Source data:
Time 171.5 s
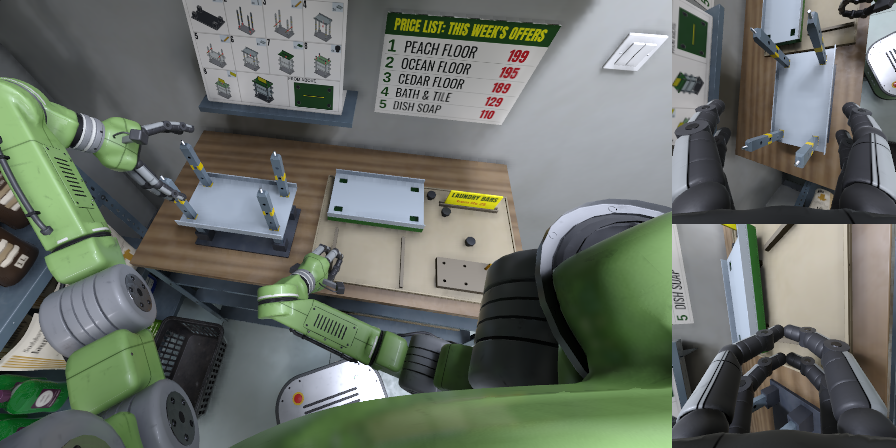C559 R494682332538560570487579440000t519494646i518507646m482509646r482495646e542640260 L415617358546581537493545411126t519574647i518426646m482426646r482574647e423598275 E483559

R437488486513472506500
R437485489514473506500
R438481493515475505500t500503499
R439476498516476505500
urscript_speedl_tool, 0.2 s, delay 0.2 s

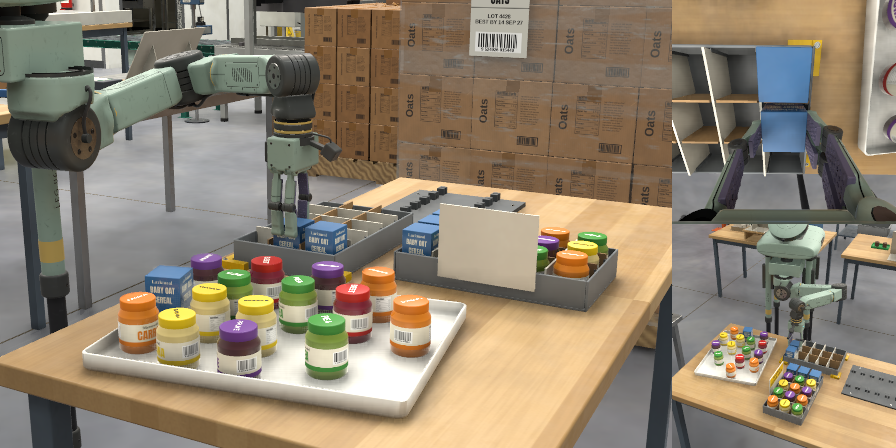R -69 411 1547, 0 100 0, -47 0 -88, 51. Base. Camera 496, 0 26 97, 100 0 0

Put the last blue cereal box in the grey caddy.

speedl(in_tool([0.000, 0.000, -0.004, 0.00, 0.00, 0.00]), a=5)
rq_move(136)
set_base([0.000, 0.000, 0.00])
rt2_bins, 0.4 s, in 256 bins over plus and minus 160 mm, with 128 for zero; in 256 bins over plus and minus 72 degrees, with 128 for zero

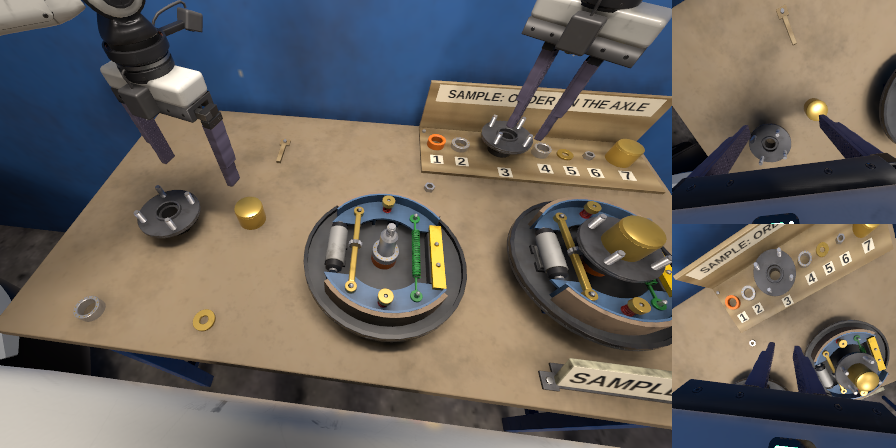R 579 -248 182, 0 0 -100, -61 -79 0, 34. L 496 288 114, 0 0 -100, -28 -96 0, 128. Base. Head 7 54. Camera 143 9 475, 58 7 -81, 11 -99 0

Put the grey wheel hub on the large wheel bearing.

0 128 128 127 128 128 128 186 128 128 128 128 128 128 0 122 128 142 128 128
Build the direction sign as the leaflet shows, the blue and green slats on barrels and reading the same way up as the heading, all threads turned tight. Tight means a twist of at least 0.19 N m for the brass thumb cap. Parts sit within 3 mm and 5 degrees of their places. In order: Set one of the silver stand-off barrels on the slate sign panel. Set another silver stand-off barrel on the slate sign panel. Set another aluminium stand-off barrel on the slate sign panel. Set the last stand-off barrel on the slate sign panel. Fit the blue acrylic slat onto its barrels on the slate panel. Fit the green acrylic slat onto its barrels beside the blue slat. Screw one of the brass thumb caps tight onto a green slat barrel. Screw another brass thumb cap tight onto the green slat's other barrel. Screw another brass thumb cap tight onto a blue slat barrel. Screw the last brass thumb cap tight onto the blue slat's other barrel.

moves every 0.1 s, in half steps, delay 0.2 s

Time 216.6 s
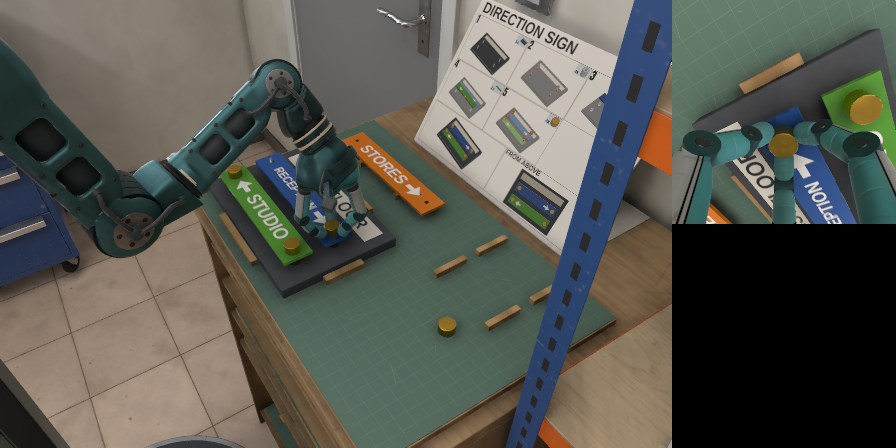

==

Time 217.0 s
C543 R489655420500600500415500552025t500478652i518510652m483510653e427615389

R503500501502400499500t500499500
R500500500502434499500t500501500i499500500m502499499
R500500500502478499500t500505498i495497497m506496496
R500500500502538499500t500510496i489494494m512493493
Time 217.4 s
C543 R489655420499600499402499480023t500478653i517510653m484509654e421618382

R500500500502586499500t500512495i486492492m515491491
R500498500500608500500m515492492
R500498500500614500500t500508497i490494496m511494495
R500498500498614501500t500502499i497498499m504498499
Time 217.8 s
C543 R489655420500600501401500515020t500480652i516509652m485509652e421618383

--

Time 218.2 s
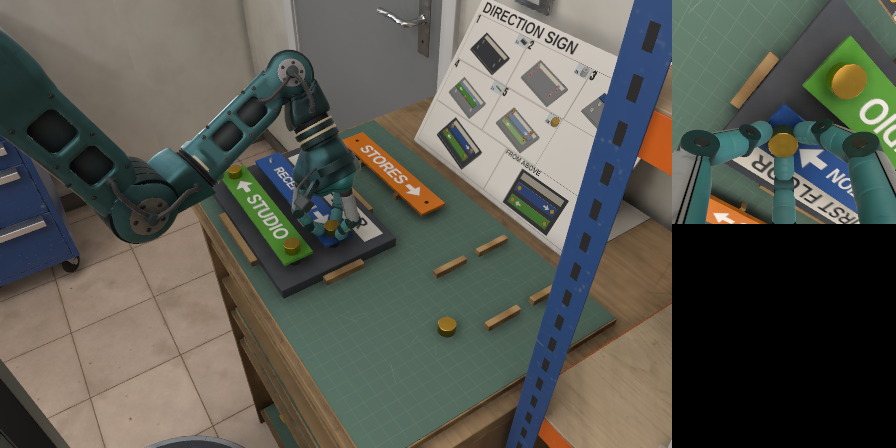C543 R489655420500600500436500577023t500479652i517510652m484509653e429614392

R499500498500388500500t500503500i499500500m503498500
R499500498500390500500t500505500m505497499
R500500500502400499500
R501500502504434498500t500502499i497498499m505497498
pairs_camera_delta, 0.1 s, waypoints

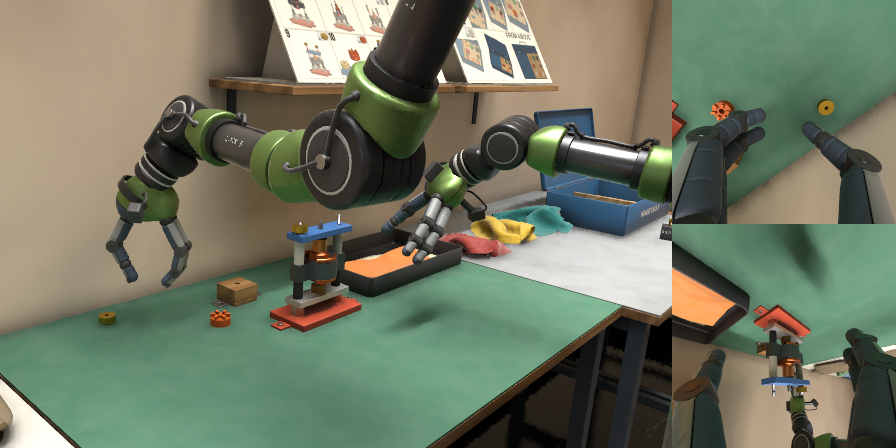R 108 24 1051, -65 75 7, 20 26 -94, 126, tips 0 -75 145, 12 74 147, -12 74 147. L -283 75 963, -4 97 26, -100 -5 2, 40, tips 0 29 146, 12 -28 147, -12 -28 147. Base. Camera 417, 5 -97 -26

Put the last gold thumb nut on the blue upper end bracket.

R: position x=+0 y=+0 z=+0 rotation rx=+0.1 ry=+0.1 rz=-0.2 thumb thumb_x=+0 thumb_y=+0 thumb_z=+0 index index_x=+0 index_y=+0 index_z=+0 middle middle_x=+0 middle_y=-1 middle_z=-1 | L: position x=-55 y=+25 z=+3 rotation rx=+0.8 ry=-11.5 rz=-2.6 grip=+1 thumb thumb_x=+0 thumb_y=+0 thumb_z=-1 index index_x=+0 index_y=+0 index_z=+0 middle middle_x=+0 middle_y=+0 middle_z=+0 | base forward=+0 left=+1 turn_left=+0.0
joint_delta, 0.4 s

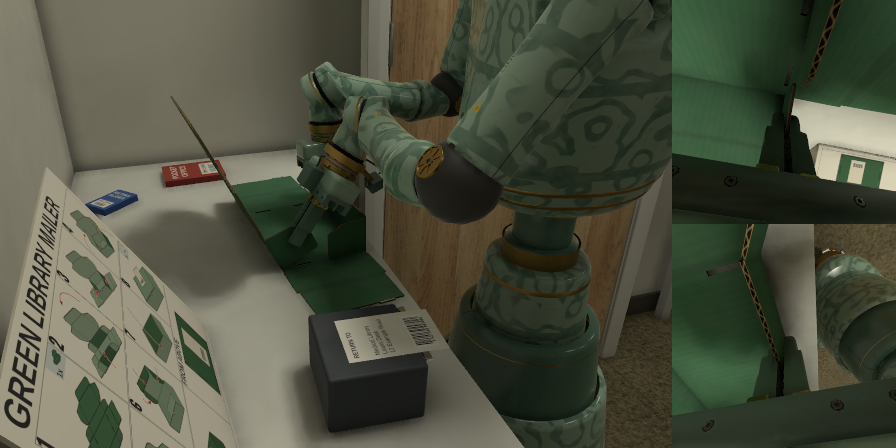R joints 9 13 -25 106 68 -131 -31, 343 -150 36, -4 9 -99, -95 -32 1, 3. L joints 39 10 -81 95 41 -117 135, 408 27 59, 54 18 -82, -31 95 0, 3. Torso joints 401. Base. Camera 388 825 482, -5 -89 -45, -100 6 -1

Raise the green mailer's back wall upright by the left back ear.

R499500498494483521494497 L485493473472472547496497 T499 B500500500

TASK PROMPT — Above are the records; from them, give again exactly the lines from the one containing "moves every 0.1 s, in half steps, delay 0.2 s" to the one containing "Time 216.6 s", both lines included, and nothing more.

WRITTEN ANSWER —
moves every 0.1 s, in half steps, delay 0.2 s

Time 216.6 s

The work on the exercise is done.